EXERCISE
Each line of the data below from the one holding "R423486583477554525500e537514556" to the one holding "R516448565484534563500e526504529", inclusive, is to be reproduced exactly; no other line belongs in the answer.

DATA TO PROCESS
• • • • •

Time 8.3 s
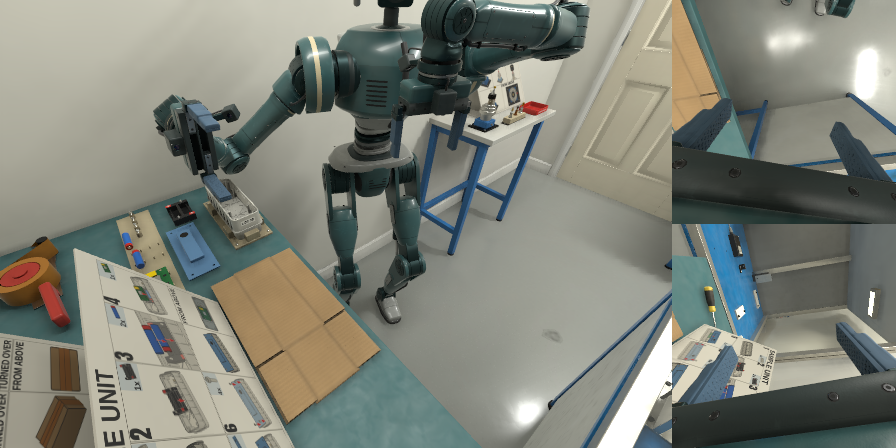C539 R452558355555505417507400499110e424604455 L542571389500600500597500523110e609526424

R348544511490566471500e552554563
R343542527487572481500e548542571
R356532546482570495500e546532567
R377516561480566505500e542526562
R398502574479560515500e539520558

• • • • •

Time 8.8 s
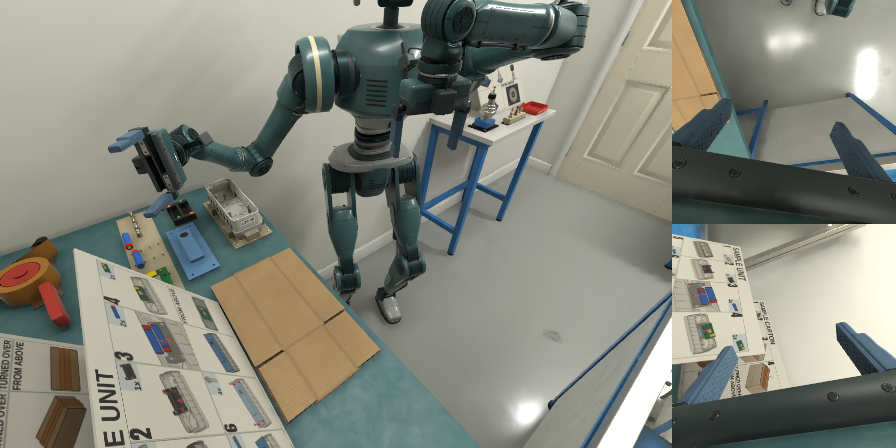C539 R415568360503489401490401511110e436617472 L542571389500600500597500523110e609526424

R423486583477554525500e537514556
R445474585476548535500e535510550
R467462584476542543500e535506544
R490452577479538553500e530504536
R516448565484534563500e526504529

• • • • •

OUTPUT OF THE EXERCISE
R423486583477554525500e537514556
R445474585476548535500e535510550
R467462584476542543500e535506544
R490452577479538553500e530504536
R516448565484534563500e526504529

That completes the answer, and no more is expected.